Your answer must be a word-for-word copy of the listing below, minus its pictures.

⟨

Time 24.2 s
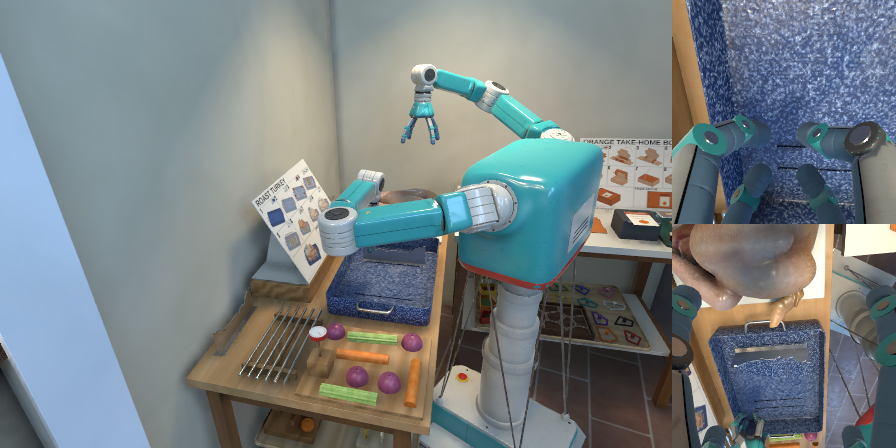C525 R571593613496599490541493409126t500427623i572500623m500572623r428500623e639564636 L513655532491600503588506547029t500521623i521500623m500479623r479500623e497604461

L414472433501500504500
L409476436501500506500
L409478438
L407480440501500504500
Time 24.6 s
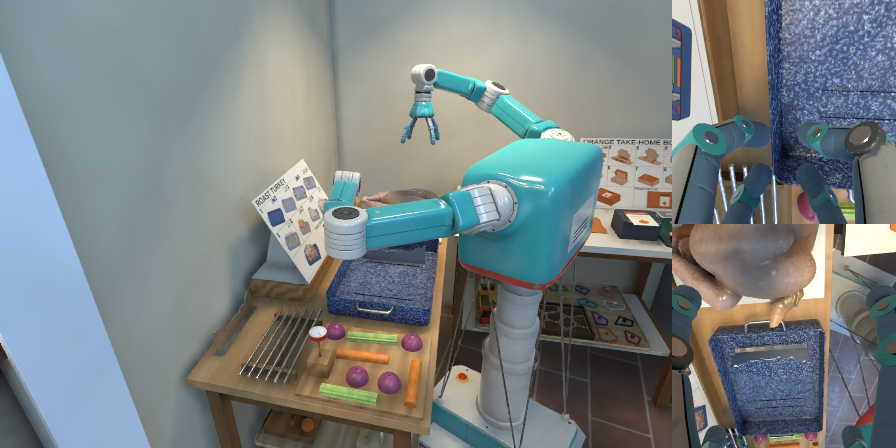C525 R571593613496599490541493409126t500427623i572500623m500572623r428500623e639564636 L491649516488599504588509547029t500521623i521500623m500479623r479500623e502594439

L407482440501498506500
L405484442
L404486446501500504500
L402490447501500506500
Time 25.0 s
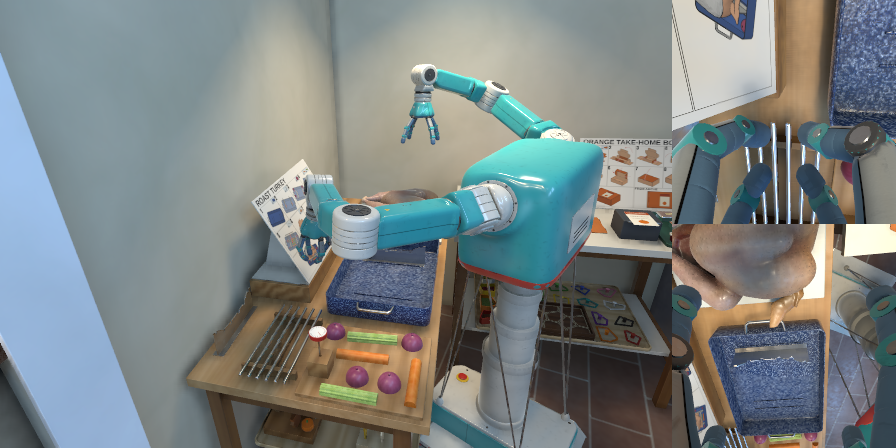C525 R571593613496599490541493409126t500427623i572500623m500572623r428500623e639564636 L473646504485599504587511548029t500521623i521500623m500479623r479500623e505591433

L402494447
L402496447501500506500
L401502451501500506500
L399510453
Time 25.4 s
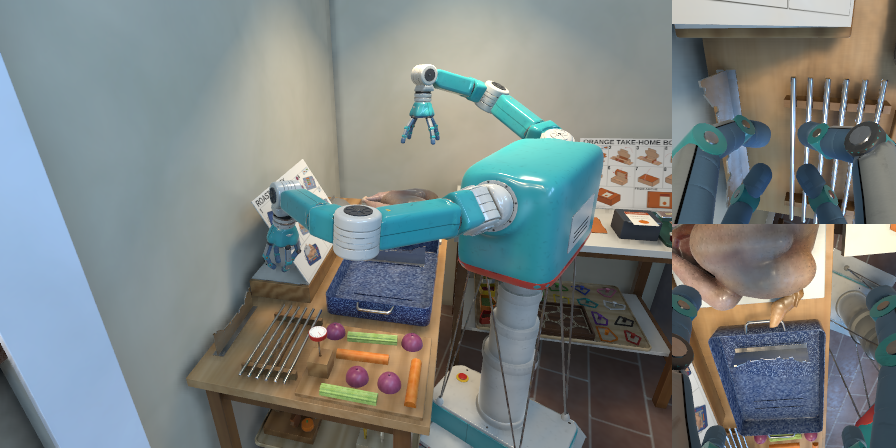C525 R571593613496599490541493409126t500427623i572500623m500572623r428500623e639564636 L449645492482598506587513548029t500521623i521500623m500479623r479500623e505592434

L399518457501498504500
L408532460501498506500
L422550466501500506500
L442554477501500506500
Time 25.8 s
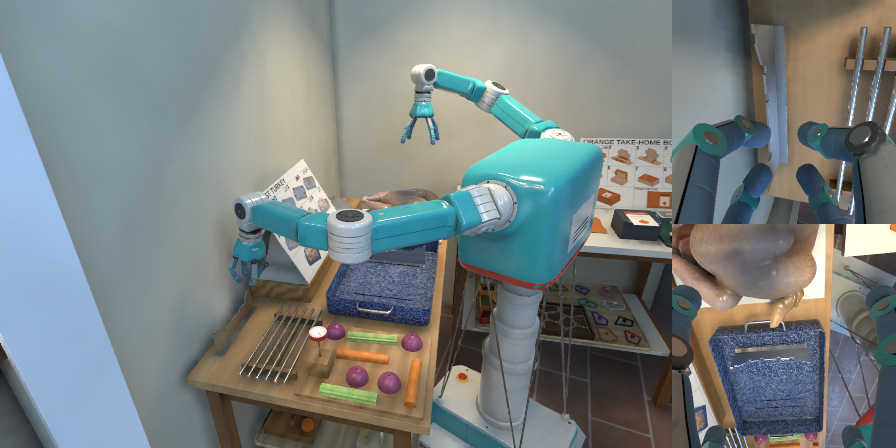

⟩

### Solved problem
Time 24.2 s
C525 R571593613496599490541493409126t500427623i572500623m500572623r428500623e639564636 L513655532491600503588506547029t500521623i521500623m500479623r479500623e497604461

L414472433501500504500
L409476436501500506500
L409478438
L407480440501500504500
Time 24.6 s
C525 R571593613496599490541493409126t500427623i572500623m500572623r428500623e639564636 L491649516488599504588509547029t500521623i521500623m500479623r479500623e502594439

L407482440501498506500
L405484442
L404486446501500504500
L402490447501500506500
Time 25.0 s
C525 R571593613496599490541493409126t500427623i572500623m500572623r428500623e639564636 L473646504485599504587511548029t500521623i521500623m500479623r479500623e505591433

L402494447
L402496447501500506500
L401502451501500506500
L399510453
Time 25.4 s
C525 R571593613496599490541493409126t500427623i572500623m500572623r428500623e639564636 L449645492482598506587513548029t500521623i521500623m500479623r479500623e505592434

L399518457501498504500
L408532460501498506500
L422550466501500506500
L442554477501500506500
Time 25.8 s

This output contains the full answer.